True enough and exemplifies the stereotypical "wandering Jew".  But it is the culture that is the deteminant of one's ethnic origin so we are really talking about social history.  And it is what one eats that often defines one's ethnicity.  So, I direct you to Claudia Roden's excellent The Book of Jewish Food: An Odyssey from Samarkand to New York which is as much a  social history as it is a cookbook.  While arguably it is a "pop" reference  rather than a learned, academic,  work it traces the ethnicity of Jewish communities  the world over, clearly and accurately distinguishing by ethnic/cultural base, Ashkenazie and Sephardic.  Furthermore, as I said earlier the liturgies  in  religious services sublty differ, Ashkenazie  readings being noticeably longer .

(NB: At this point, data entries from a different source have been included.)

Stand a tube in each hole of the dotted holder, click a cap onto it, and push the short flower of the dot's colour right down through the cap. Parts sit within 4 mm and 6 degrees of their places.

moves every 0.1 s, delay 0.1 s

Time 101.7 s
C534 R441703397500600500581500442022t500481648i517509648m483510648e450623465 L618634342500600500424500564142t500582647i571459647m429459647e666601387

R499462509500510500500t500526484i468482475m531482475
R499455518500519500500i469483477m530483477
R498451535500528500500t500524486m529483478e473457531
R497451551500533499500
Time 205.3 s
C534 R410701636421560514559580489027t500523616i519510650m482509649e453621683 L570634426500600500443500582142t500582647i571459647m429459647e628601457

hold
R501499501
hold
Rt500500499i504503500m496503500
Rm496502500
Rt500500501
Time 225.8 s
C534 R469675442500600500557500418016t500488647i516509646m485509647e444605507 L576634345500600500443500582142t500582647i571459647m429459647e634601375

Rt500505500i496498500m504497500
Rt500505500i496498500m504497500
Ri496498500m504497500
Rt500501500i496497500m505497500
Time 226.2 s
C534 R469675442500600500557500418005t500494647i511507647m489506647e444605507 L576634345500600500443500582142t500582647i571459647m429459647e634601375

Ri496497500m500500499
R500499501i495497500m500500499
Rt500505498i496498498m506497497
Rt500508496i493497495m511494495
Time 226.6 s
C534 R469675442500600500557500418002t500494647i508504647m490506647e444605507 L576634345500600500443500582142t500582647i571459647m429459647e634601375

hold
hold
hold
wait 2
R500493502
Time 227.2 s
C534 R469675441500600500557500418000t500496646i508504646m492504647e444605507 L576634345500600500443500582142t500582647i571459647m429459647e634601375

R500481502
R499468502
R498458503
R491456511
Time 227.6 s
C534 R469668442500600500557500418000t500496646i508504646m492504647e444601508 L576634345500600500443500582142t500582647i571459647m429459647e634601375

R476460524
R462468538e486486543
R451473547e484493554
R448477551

http://www.amazon.com/gp/product/product-description/0394532589/ref=dp_proddesc_0?ie=UTF8&n=283155&s=books

May I recommend the stuffed Hungarian peppers (pg. 168)
 
Shec said:
True enough and exemplifies the stereotypical "wandering Jew".  But it is the culture that is the deteminant of one's ethnic origin so we are really talking about social history.  And it is what one eats that often defines one's ethnicity.  So, I direct you to Claudia Roden's excellent The Book of Jewish Food: An Odyssey from Samarkand to New York which is as much a  social history as it is a cookbook.  While arguably it is a "pop" reference  rather than a learned, academic,  work it traces the ethnicity of Jewish communities  the world over, clearly and accurately distinguishing by ethnic/cultural base, Ashkenazie and Sephardic.  Furthermore, as I said earlier the liturgies  in  religious services sublty differ, Ashkenazie  readings being noticeably longer .

http://www.amazon.com/gp/product/product-description/0394532589/ref=dp_proddesc_0?ie=UTF8&n=283155&s=books

May I recommend the stuffed Hungarian peppers (pg. 168)

Most Spanish Jews that ended up in Eastern Europe were thoroughly assimilated into the Ashkenazi population.

Shimon Peres may have a Spanish name but is a Belarus born Ashkenazi Jew, just like I have a German name but am a thoroughly Heinz 57 Canadian.
 
Fascinating stuff, but it has as much to with the topic as the Battle of Baden Hill.
 
Dennis Ruhl said:
Don't know what the problem with your search engine is?

Actually I never thought of using a search engine - bad on my part. However, we seem to be wandering from the original subject. I would like to discuss this subject so may be this should split this off into another thread?